En tal abanico de libertades, las artes visuales cubanas vienen asentando su estampido, su prosperidad, su
torrente bramador y fulgurante. ¿Que sólo algunos de sus extraordinarios pilares han conseguido insertarse
en la lógica de legitimación universal capitaneada por los centros metropolitanos? ¿Y? Nunca nuestra plástica
ha querido saber del claustro y la domesticidad provinciana, pero tampoco nunca ha estado dispuesta a que el
reconocimiento del “centro” sea la condición sine qua non para la existencia de su auge. En esa reciedumbre
corajuda —que no contumacia bravucona— reside también su entereza ética y su dignidad magnífica.
Pretender que acá se admita el esplendor en dependencia de que “el centro” se muestre condescendiente con
la exótica “periferia”; medir la magnitud de un desarrollo autóctono que se integra desde su tronco conceptual
mismo a los cauces del mundo, a partir de la cantidad de páginas que logran ocupar nuestros artistas en las
publicaciones donde un centímetro de espacio cuesta mil dólares; calibrar la dimensión de nuestros alcances
a partir de la cantidad de invitaciones que reciben nuestros autores para intervenir como el último espécimen
de tentador colorido en la feria de “mágicos de la tierra”; en fin, hipotecar nuestra suerte a la tolerancia de
quienes hoy nos perdonan nuestra condición de “otros”, de veras que me parece la más penosa, la más
vergonzante derivación de la mentalidad subdesarrollada.

Estaríamos reciclando la mecánica de eso que alguna vez se llamó “pensamiento colonizado”, sólo que ahora
somos víctimas de un coloniaje más atroz: el que parte de nuestro deslumbramiento fatuo y nuestro irrestricto
vasallaje, el que renuncia a aceptar, y a disfrutar, la satisfacción de saber que nuestro sitio en el mundo se
resiste a admitir la marginación de los bordes sedientos de limosna, a la espera del halago fútil; para en
cambio autorreconocerse como el centro también posible.
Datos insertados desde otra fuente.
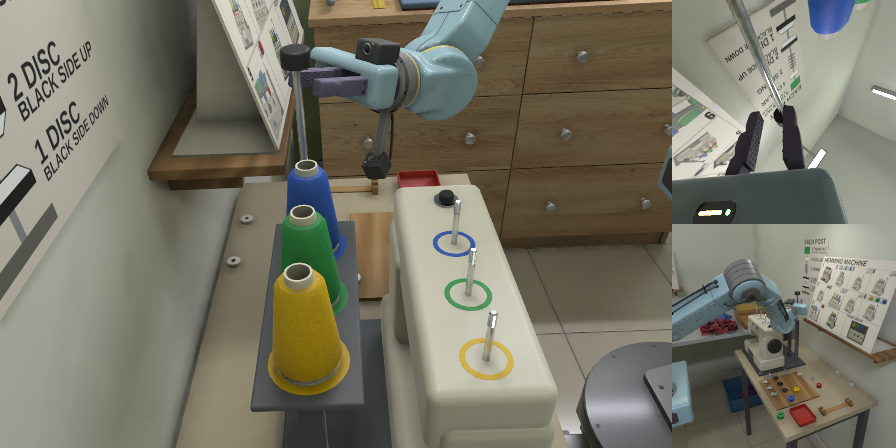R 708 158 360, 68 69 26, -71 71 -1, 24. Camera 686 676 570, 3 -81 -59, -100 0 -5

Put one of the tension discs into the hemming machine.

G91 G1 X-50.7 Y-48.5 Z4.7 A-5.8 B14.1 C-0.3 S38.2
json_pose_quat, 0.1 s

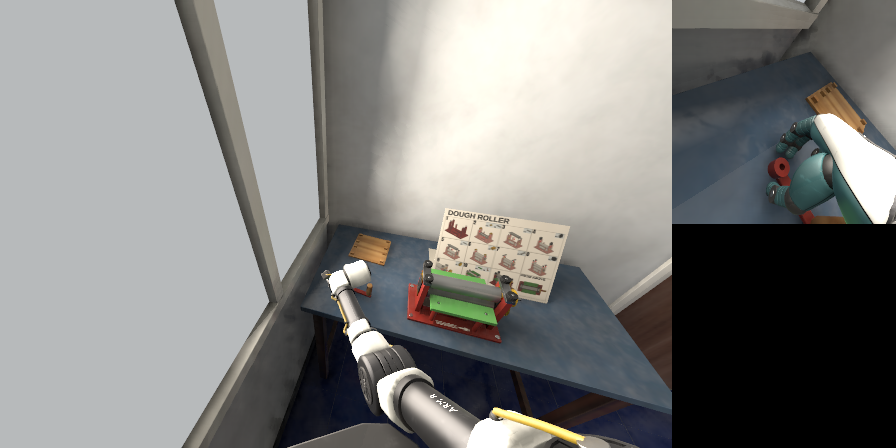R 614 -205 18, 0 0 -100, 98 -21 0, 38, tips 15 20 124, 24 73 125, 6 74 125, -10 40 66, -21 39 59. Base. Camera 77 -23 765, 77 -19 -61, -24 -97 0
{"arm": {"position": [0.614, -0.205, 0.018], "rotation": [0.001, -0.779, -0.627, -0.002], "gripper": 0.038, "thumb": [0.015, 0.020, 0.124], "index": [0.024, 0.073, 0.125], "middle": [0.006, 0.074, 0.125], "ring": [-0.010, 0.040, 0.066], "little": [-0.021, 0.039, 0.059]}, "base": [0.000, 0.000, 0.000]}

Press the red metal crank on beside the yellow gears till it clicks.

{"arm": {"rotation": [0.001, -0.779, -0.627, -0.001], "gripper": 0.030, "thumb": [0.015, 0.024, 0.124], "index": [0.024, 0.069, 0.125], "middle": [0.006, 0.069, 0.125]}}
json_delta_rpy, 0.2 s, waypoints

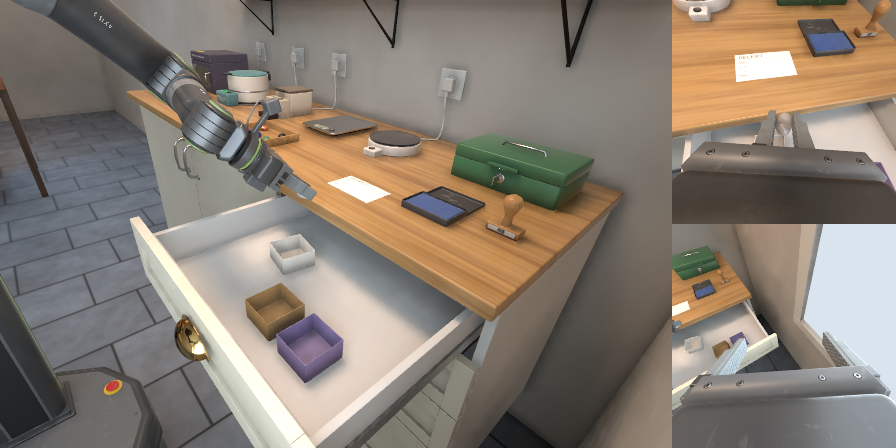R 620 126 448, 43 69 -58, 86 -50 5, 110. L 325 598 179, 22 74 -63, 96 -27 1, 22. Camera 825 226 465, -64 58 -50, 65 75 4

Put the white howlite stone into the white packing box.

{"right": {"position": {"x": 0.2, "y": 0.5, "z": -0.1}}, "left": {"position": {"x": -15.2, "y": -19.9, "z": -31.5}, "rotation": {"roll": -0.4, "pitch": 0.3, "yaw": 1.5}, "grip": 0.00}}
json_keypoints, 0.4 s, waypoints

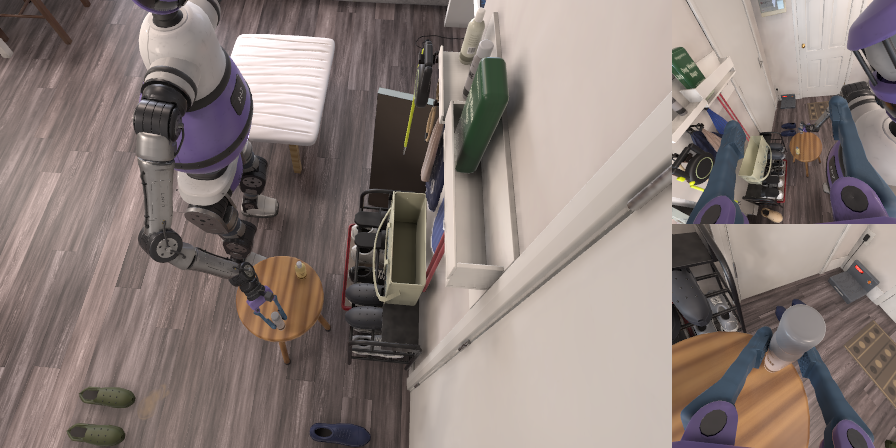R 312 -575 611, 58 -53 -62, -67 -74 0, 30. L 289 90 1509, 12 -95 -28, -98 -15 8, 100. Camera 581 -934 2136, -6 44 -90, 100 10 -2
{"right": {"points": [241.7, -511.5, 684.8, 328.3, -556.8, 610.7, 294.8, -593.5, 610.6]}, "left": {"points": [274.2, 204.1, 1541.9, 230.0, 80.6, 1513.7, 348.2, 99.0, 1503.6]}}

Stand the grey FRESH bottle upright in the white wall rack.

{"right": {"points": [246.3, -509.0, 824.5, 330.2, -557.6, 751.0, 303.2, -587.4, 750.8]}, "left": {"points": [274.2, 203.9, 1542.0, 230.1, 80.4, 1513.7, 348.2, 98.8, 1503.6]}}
Sería maravilloso poder desbordar los límites de
estas tierras con la anchura de su arte y la savia profunda de su cultura; pero más, mucho más confortante
resulta coserlas con nuestras excelencias miles, con nuestros propios fulgores, y las profecías tremendas de
quienes prefieren, con todo y el lustre de las páginas millonarias, ser profetas en su espacio. Los artistas de
esta hora reclaman atención y respeto; esos mismos que, en circunstancias no precisamente edénicas, han
sabido refundir la substancia escurridiza y hondísima, el humus alucinante y hermoso que, por fortuna, se
sigue llamando lo cubano.

*
Publicado en Revolución y Cultura, no. 2, 1997.